It's been three years since I left the shire for more than a day and the journey, or the descent into Cornwall was full of joy and some sadness as familiar roads reminded me of past holidays, places we might stop, views we all marvelled at. In particular, I felt the absence of our dog, our brown lab Morti who died at the start of the Covid pandemic. All that long journey it was as if he was with me, dogs came up to me tails wagging and I could sense his nose pressed to the car window as the air changed from chalk dusted seed filled Wiltshire through Dorset - old fossils, heathland and London Clay through to Devon - the greensand of the Blackdowns, heathy grassland and shale, a tang of iron from the red oxidising sandstone, to the greying granite of Dartmoor where the air has settled from the collision of tectonic plates leaving an acidic taste on the palate. We holidayed in South Devon nearly every year and these smells and traces on the tongue resonate the most, along with the sense of lush greens and folding in of hill and valley from the more open plains and valleys of Wiltshire. The rich geological patchwork is largely untouched by the ice age scouring of the spiny ribs of Wiltshire and Dorset. We are unhurriedly heading towards the Tamar having decided to dip into Plymouth where copper and arsenic were once shipped from the Devon mines and now, this ocean city sings of Navy, culture, and a wealth that papers over poverty, aspiring to create a grand gateway to Cornwall.

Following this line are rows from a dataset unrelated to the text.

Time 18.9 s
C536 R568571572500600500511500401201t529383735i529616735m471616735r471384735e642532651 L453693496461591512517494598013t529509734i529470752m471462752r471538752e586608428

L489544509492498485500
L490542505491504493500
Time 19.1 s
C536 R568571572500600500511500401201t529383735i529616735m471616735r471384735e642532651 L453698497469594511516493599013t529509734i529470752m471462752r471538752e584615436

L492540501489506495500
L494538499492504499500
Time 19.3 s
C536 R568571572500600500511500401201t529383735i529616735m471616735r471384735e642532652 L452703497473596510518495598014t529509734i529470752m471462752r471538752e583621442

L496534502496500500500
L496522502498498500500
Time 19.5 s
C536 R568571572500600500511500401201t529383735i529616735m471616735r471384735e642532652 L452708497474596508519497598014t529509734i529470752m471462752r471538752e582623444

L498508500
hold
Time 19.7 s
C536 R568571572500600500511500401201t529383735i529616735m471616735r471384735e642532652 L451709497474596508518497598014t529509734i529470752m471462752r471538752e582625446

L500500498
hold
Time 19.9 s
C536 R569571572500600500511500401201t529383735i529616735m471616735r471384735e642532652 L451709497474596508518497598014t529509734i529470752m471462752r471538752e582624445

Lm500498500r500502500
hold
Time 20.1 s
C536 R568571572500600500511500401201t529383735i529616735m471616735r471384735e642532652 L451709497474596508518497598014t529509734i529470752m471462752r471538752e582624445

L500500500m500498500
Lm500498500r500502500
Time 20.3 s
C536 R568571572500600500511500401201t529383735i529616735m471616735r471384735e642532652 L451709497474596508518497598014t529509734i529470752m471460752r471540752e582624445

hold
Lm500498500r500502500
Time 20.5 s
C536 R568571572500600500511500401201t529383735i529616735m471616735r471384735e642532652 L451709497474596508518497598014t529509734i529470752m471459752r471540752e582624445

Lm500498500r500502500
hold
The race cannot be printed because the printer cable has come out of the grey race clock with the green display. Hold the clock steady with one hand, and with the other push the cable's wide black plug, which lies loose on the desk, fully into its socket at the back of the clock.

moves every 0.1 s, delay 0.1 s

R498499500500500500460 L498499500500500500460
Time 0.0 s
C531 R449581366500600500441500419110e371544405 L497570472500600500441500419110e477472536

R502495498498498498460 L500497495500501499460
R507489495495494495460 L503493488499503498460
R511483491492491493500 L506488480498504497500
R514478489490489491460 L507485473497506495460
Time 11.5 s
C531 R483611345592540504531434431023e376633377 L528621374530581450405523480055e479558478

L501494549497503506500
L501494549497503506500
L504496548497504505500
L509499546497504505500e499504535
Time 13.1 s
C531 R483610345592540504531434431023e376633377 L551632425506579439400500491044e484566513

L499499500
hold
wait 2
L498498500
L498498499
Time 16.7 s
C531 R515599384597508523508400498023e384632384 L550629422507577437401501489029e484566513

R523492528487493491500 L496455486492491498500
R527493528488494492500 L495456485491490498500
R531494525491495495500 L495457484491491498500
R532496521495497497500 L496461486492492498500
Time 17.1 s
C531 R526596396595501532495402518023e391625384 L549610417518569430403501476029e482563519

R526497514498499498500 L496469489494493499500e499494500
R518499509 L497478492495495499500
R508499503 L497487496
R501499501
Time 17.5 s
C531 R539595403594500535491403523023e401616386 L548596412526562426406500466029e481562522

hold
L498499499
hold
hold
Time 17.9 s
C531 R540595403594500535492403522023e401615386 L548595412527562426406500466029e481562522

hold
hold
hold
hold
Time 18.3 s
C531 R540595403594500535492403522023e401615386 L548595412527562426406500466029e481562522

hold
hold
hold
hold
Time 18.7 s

And so we cross the Tamar duly heading towards Bodmin and the swept, granite moors of Jamaica Inn before dipping down to St Austell in search of sea glimpses and that wet, loamy fern-filled, tree-arching comfort of cornish coast roads. We weave between coast and sub-coast before diving down the zig-zagged roads to Mevagissy (Lannvorek) an ancient fishing harbour, where the houses and cottages cling to the hills like limpets and the fifteenth-century Fountain Inn snuggles under the cliff, and a maze of streets wind around the harbour guarded by a small lighthouse. A boat trip from here might afford you a glimpse of dolphin. We ate at the street food van beside the harbour, salt and pepper squid with frites - freshly cooked and delicious. Then having been on-track in terms of our planned three hours to Cornwall - typically, our schedule fell apart as Cornish time and tides crept like a sea-mist upon us and having chatted with the man in the Yarn shop (aptly named) mourned the retirement of the Potter over the road whose lovely mugs and pots and plates seemed to sadly display themselves in the shop window we then meandered to the Lost Gardens of Heligan to subject our calves and feet to the constant delight of beautifully rescued vistas of planting, landscapes, woodlands and jungle! It was too much for one visit and the Burma Rope bridge finished off my travel-weary feet, so it was time to go. My senses overloaded with scents floral and more exotic we headed out through the shop (as is the way of all things) via the Farm shop and set our course for Falmouth.
I am an adventurer and the eldest is an excellent navigator, so it was only a short while before we found ourselves 'off the main track' again in search of those uplifting sea-vistas and weaving along single-track lanes, submerged in sunken clay and stone, tumbled barns and leafy ferns creating magical secret ways to hidden kingdoms. I have learnt from my Devonian adventures that there is no shame in reversing, don't moan, don't panic - if you meet another car (or tractor), reverse to the nearest passing place. Hence, as I drove and marveled at the old roads, the valleys and old farms, my inner monkey frequently cried "passing place!' as we circumnavigated a small stretch of coast passing Gorran, Caerhayes and Veryan before heading through Tregony and onwards to Truro, the southernmost City. Cornwall's only City. A glossy, traffic-congested centre of commerce and leisure where two rivers merge into one.Truro always seems like a sausage mixer, you are squeezed through it and emerge the other side, forever changed. Our progression to Falmouth and then Maenporth was mercifully direct and straightforward. The sandy beach at Maenporth after a typically wide-then-narrow-wide-then-sharp-bend-narrow-then-narrower was a welcome sight, and my Sea Fever instantly becalmed by the gentle rolling surf and the open aspect of this once important harbour turned hang-out beach. After locating Wave Watchers (our apartment on the rising hill, leading out of Maenporth towards Glendurgan) we finally stopped, and settled in for the night, the waves lulling our travel-weary selves into a state of expectant sleep, where pirates marauded and miners mined and fishermen set sail, ever hopeful of a 'good catch'.